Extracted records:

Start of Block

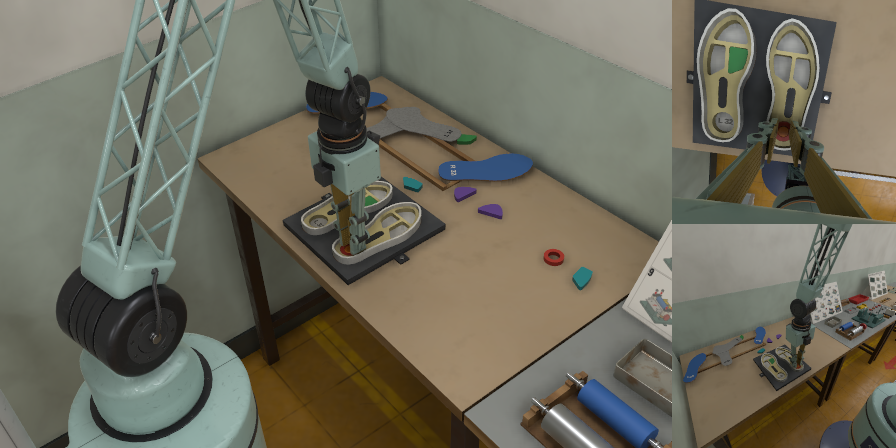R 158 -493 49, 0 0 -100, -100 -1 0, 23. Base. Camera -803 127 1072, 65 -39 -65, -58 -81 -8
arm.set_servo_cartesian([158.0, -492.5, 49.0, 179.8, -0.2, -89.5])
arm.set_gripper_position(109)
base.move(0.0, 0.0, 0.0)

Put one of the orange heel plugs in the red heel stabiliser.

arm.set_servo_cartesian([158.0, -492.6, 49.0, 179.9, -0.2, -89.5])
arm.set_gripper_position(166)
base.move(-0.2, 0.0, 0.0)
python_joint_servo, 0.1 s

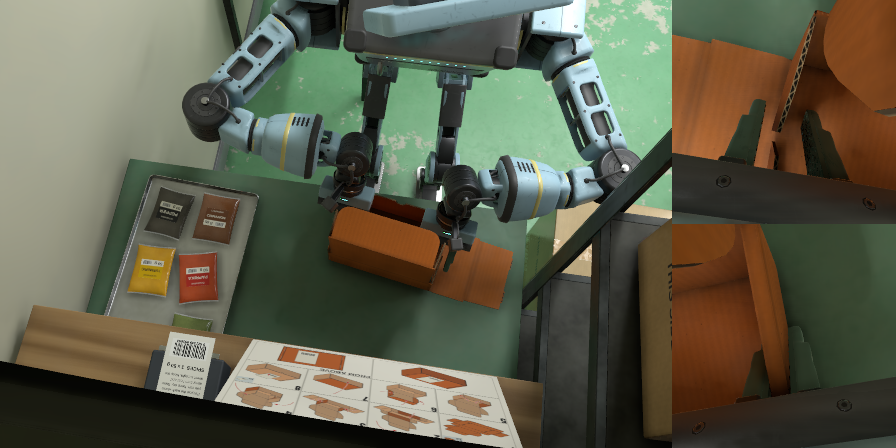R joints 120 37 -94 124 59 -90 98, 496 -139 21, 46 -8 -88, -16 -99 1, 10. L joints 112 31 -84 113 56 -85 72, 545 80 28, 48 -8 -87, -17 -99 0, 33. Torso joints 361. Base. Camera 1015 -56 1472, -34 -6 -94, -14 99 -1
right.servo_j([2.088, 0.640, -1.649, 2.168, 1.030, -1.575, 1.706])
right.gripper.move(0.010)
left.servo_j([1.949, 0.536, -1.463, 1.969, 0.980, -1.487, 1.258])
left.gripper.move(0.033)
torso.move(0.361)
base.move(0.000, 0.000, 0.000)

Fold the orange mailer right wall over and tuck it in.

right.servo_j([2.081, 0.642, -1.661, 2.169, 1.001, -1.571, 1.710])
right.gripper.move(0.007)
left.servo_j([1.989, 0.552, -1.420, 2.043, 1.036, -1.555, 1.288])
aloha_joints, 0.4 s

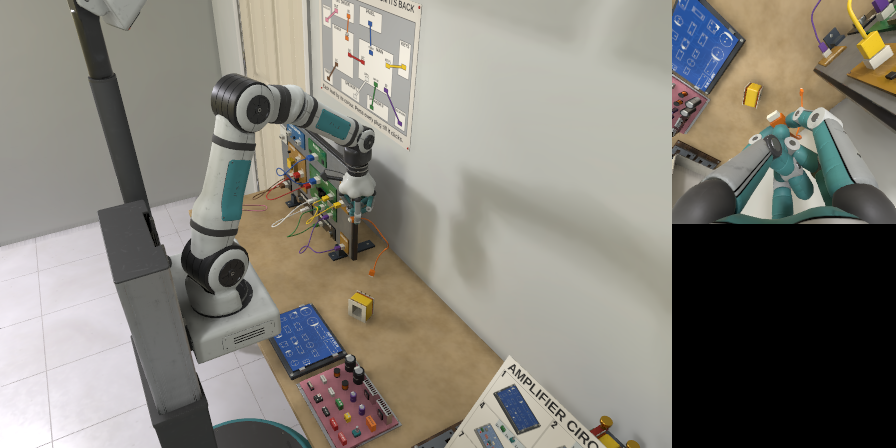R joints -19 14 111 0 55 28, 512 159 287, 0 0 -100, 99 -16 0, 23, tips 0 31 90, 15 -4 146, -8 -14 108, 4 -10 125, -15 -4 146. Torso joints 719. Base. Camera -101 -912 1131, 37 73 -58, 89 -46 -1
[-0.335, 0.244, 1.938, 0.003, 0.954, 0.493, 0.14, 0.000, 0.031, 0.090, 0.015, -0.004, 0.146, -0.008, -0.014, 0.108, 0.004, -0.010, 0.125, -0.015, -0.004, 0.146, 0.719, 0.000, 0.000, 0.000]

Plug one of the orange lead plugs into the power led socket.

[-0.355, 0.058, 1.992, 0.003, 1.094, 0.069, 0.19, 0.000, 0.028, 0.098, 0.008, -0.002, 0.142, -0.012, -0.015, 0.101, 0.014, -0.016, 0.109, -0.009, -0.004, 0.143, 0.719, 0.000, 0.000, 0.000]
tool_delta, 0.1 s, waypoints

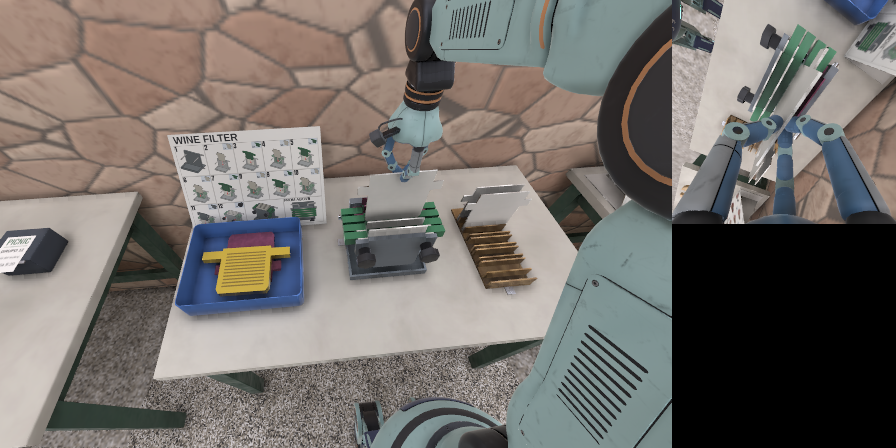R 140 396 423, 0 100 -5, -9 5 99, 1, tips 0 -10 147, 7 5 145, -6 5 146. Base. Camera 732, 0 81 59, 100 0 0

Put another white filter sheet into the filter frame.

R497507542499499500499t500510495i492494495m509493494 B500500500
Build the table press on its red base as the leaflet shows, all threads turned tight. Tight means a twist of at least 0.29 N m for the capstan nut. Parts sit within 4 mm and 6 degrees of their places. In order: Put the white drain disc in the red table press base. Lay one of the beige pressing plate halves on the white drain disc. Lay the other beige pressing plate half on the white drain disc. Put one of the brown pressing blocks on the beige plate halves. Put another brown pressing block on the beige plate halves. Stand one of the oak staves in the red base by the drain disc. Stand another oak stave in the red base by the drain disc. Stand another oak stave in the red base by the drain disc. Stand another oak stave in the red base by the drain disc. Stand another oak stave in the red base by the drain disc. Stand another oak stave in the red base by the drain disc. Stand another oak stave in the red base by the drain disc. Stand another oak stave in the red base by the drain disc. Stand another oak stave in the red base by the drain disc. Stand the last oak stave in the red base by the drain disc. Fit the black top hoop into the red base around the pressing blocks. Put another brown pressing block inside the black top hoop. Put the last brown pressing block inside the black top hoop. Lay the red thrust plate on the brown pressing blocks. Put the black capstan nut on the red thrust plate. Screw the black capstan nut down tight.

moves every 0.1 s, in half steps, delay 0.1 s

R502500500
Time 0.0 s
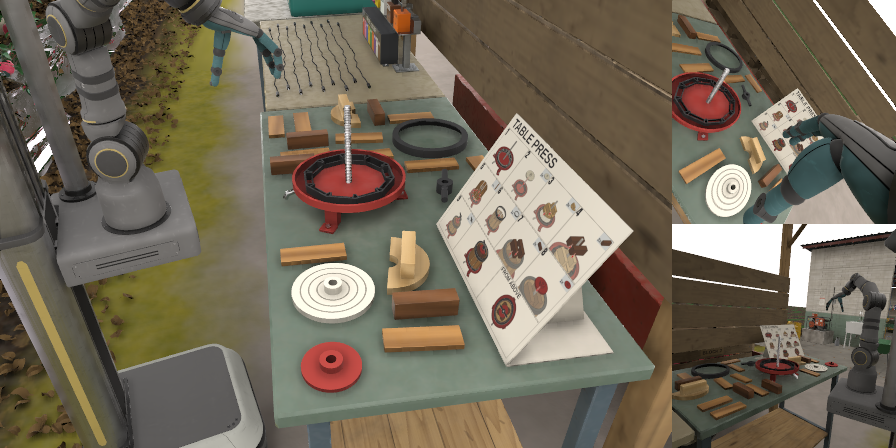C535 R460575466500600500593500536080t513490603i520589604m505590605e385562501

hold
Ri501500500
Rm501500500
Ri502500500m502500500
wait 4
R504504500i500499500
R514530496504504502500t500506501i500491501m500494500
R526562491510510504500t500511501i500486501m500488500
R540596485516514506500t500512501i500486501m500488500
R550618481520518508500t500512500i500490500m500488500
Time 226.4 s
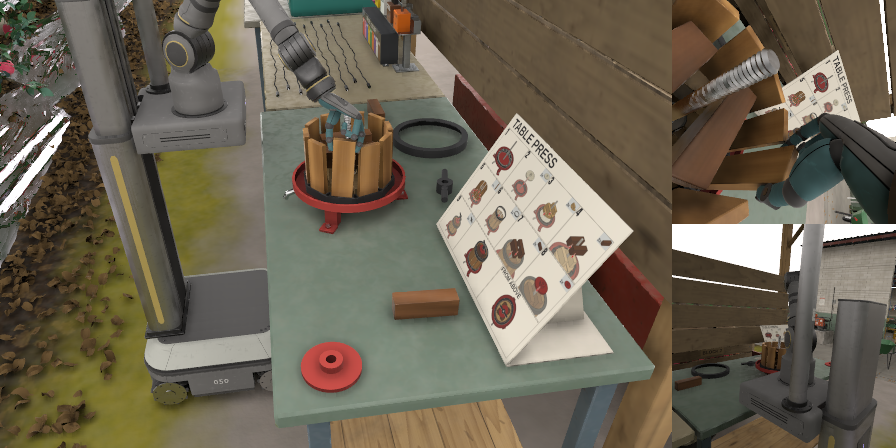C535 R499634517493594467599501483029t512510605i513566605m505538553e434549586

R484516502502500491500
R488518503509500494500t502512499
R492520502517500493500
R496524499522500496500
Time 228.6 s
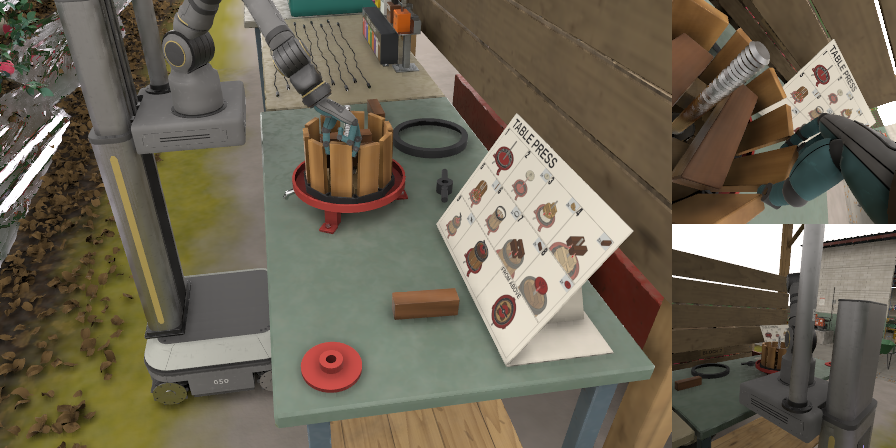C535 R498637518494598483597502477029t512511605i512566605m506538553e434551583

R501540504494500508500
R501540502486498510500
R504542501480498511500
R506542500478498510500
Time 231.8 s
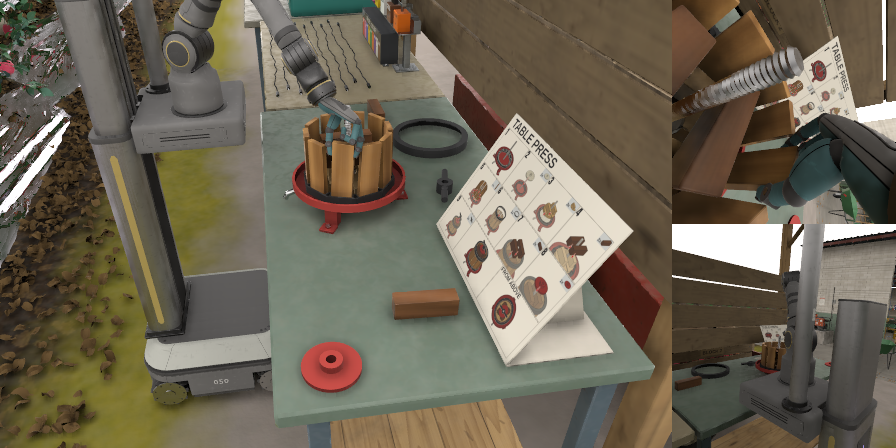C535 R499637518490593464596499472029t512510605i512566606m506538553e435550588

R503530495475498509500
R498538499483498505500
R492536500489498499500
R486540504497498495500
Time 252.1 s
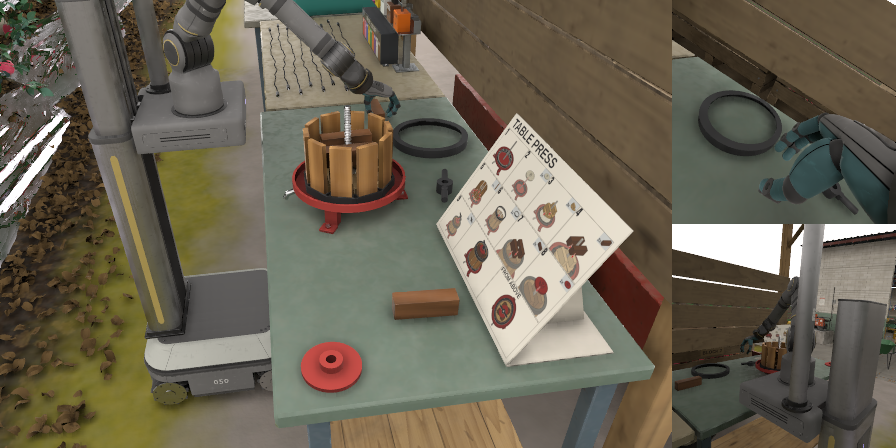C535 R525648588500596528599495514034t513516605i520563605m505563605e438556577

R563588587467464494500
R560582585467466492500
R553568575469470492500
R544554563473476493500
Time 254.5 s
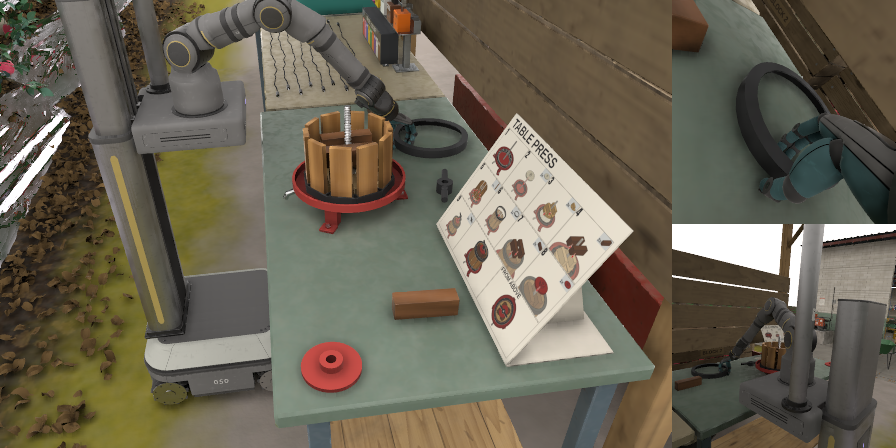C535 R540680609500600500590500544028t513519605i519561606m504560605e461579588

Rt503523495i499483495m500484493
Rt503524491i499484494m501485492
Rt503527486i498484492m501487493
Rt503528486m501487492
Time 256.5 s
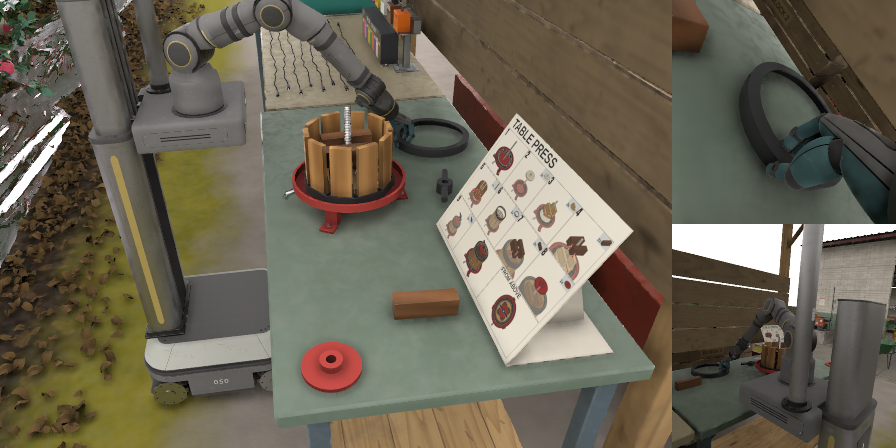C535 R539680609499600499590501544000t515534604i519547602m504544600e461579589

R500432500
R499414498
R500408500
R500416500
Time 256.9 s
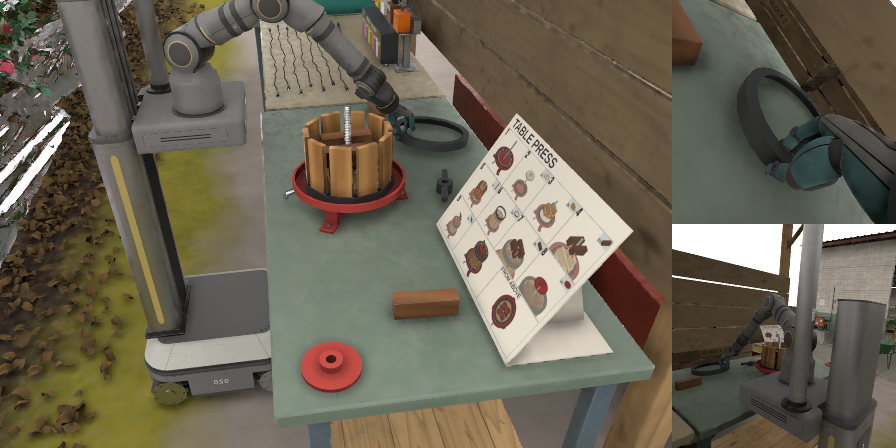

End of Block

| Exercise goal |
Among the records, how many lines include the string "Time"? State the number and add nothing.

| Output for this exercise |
8